カナヲは勿論、伊之助もここは逃げないとまずいと察知し、炭治郎に従う。炭治郎も伊之助もカナヲも実力ある鬼殺隊員である。目の前の機関車が列車とは認識できなくとも、とにかく飛び乗ってみるしかない、という本能が芽生えていた。何が何だかわからなくてもとにかく突き進んで活路を見出す。そういった感覚が身についていた。

 

三人が乗ると同時に、機関車の扉が閉まり、動き始めた。

 

駅が流れるように離れ、それからも景色が流れていく様に炭治郎は興奮した。

 

伊之助に至っては……

 

「おおおおお! すげえ! はえええ! 主の腹の中だ! 戦いの始まりだ!」

 

周囲を憚ることなく大声を出している。

 

「伊之助。
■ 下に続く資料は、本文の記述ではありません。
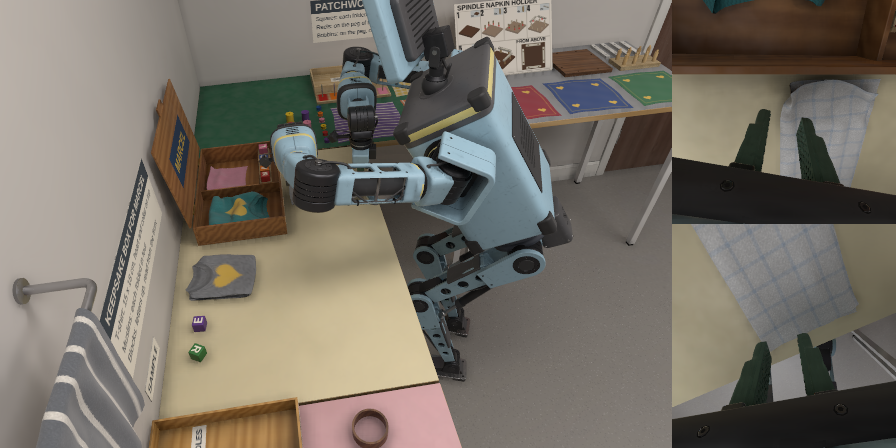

煉獄さんを探そう! 戦いはそれからだ!」

 

炭治郎はカナヲと共に伊之助を再び連れ出し、列車の奥に進むと……

 

「うまい! うまい!」

 

快活な声がする。煉獄さんの声だ!

 

そして次の車両のドアを開けると……

 

「うまい!」

 

夥しく並んでいる座席の一つに座り、金色と赤色の混じった髪をツンツンと立て、まるで炎のような髪型をした炎柱――煉獄杏寿郎が駅弁を何個も平らげている所だった。